Topology of Reasoning: Understanding Large Reasoning Models through Reasoning Graph Properties

Recent large-scale reasoning models have achieved state-of-the-art performance on challenging mathematical benchmarks, yet the internal mechanisms underlying their success remain poorly understood. In this work, we introduce the notion of a reasoning graph, extracted by clustering hidden-state representations at each reasoning step, and systematically analyze three key graph-theoretic properties: cyclicity, diameter, and small-world index, across multiple tasks (GSM8K, MATH500, AIME 2024). Our findings reveal that distilled reasoning models (e.g., DeepSeek-R1-Distill-Qwen-32B) exhibit significantly more recurrent cycles (about 5 per sample), substantially larger graph diameters, and pronounced small-world characteristics (about 6x) compared to their base counterparts. Notably, these structural advantages grow with task difficulty and model capacity, with cycle detection peaking at the 14B scale and exploration diameter maximized in the 32B variant, correlating positively with accuracy.
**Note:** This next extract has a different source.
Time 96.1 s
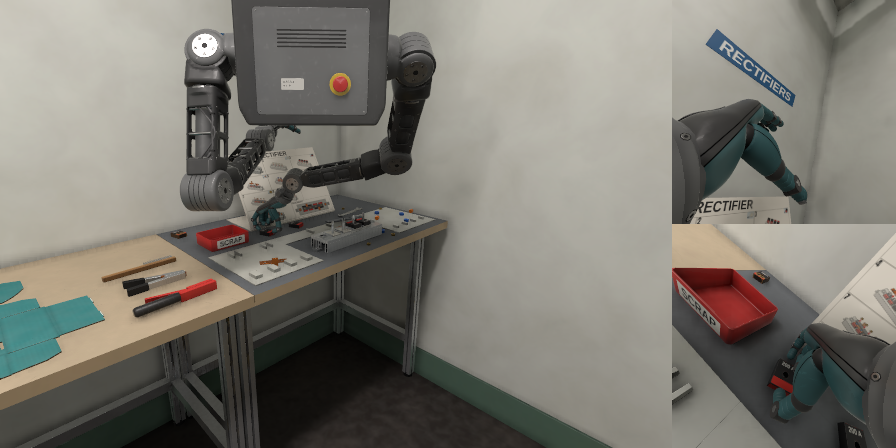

Furthermore, we show that supervised fine-tuning on an improved dataset systematically expands reasoning graph diameters in tandem with performance gains, offering concrete guidelines for dataset design aimed at boosting reasoning capabilities. By bridging theoretical insights into reasoning graph structures with practical recommendations for data construction, our work advances both the interpretability and the efficacy of large reasoning models.
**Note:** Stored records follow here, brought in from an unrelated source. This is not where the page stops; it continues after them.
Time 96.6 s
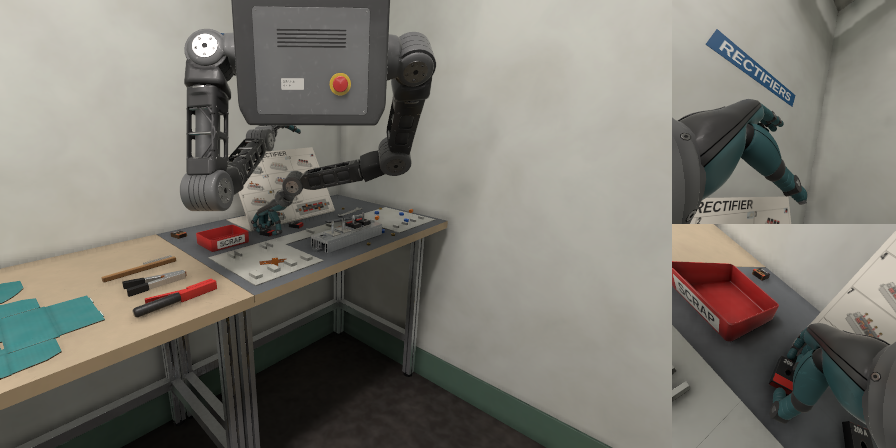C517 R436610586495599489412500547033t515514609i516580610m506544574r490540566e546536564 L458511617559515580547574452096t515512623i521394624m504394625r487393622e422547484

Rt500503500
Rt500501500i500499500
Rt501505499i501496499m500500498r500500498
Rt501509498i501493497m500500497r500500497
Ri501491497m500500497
The base model demonstrates relatively simple and predominantly acyclic reasoning graphs. In contrast, the large reasoning model exhibits more complex structures, characterized by frequent cyclic patterns and broader node coverage.
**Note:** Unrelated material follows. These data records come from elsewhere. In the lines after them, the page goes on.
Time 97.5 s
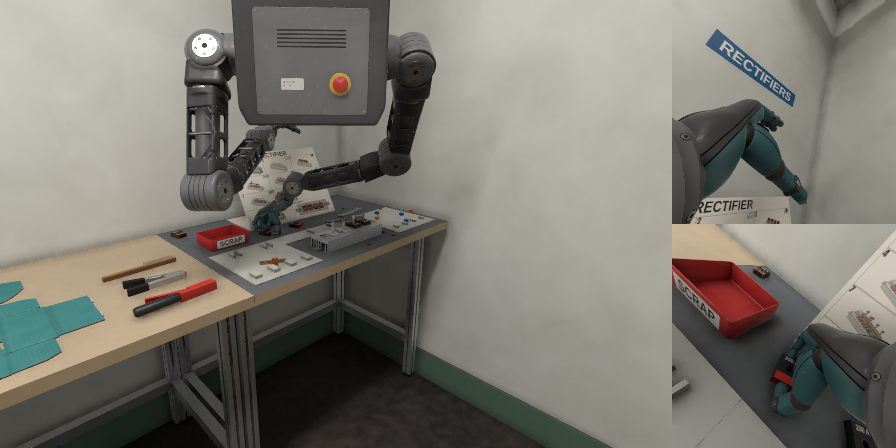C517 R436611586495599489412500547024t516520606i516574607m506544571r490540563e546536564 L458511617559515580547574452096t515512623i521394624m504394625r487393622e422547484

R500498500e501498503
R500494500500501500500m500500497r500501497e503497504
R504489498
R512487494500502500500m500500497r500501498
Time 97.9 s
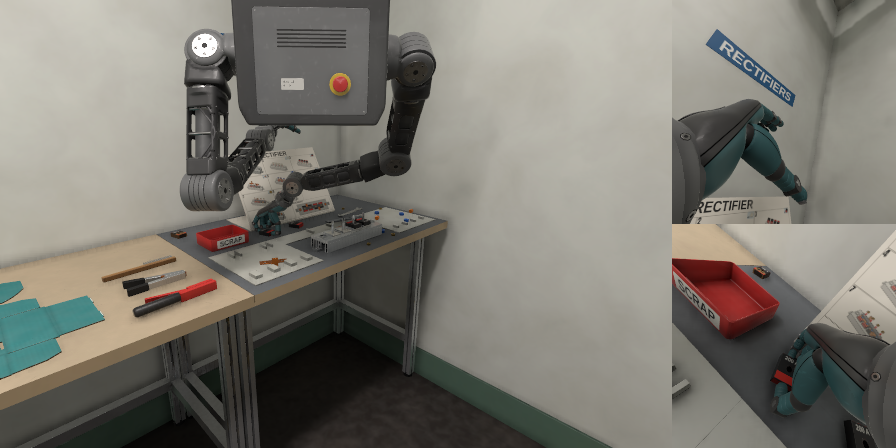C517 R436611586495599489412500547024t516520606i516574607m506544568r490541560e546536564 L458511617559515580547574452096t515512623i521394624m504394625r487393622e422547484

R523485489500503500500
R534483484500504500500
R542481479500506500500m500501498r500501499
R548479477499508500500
To quantitatively validate these qualitative observations, we employed the cycle detection method introduced in Section 3.2. Figure 4 shows cycle detection rates for GSM8K, MATH500, and AIME 2024 datasets, comparing the large reasoning model (blue) with the base model (orange). The horizontal axis denotes different relative depths of hidden layers (0.1, 0.3, 0.5, 0.7, and 0.9), corresponding respectively to layers 6, 19, 32, 45, and 58 in the 64-layer Qwen2.5-32B. Across all layers, the large reasoning model consistently exhibited a notably higher frequency of cyclic reasoning graphs compared to the base model. Additionally, we observed higher cycle detection rates at the earlier and later layers, with lower detection rates in intermediate layers. This pattern suggests that intermediate layers compress token representations, making less cycle detection difficult, whereas layers closer to input or output exhibit clearer cyclic behaviors. The results for varying the hyperparameter k of the K-means clustering are provided in Appendix D, showing consistent trends across all tested values of k. Furthermore, another consistent trend emerges in which cycle detection ratios increase with the increasing complexity of tasks, progressing from GSM8K through MATH500 to AIME 2024. These findings reinforce the hypothesis that cycles within reasoning graphs contribute to the enhanced reasoning capabilities observed in large reasoning models.

In this work, we conducted an extensive analysis of reasoning graphs derived from large reasoning models, uncovering key structural properties that correlate with their enhanced performance. Our main findings highlight that large reasoning models consistently exhibit (1) greater cyclicity, (2) broader exploratory behaviors (larger diameters), and (3) pronounced small-world characteristics compared to base models. These insights suggest sophisticated structures in reasoning graphs as a critical factor driving reasoning improvements. Our results connect several observed behaviors in large reasoning models and offer implications for constructing more effective training datasets.

Aha Moment Models trained via RL have been reported to exhibit an intriguing phenomenon known as the “aha moment,” where the model reconsidered its intermediate answers during reasoning [9, 52]. From the perspective of our reasoning graph analysis, this phenomenon aligns consistently with the observed cyclic structures (as illustrated in Figure 1). Although the “aha moment” was initially identified as a phenomenon at the generated token level, our study quantitatively measures this behavior through the cycle properties of reasoning graphs, thereby contributing to a deeper mechanistic understanding of the “aha moment” from the internal states of LLMs.

Overthinking and Underthinking Recent studies have highlighted specific reasoning inefficiencies in large reasoning models. Overthinking, characterized by redundant or excessively long reasoning processes, has been frequently observed, particularly in agent-based tasks [27, 42, 7, 13]. Conversely, models in the o1 family display underthinking, rapidly switching thoughts without adequately exploring potentially valuable reasoning paths [48]. These phenomena align closely with the graph properties we have analyzed: redundant cyclic structures (discussed in Section 4.4) explain overthinking, while overly extensive exploratory behaviors (reflected in larger graph diameters, discussed in Section 4.2) may account for underthinking. Thus, our research clarifies these unique behaviors of large reasoning models through the lens of reasoning graph characteristics.